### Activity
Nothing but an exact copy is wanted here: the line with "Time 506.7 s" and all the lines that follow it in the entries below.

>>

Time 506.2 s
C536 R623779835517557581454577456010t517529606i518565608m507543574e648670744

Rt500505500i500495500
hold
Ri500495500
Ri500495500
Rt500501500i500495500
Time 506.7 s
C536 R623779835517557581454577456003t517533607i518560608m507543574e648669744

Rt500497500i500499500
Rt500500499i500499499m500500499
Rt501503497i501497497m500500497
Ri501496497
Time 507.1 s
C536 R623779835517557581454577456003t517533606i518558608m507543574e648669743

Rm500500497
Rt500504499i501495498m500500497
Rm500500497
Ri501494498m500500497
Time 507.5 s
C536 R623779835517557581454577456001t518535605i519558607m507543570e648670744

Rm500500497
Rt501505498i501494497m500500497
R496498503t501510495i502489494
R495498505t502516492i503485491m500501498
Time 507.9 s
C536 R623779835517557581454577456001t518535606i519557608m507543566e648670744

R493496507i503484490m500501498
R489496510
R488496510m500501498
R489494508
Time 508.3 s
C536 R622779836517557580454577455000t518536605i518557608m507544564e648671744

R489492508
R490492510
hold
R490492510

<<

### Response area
Time 506.7 s
C536 R623779835517557581454577456003t517533607i518560608m507543574e648669744

Rt500497500i500499500
Rt500500499i500499499m500500499
Rt501503497i501497497m500500497
Ri501496497
Time 507.1 s
C536 R623779835517557581454577456003t517533606i518558608m507543574e648669743

Rm500500497
Rt500504499i501495498m500500497
Rm500500497
Ri501494498m500500497
Time 507.5 s
C536 R623779835517557581454577456001t518535605i519558607m507543570e648670744

Rm500500497
Rt501505498i501494497m500500497
R496498503t501510495i502489494
R495498505t502516492i503485491m500501498
Time 507.9 s
C536 R623779835517557581454577456001t518535606i519557608m507543566e648670744

R493496507i503484490m500501498
R489496510
R488496510m500501498
R489494508
Time 508.3 s
C536 R622779836517557580454577455000t518536605i518557608m507544564e648671744

R489492508
R490492510
hold
R490492510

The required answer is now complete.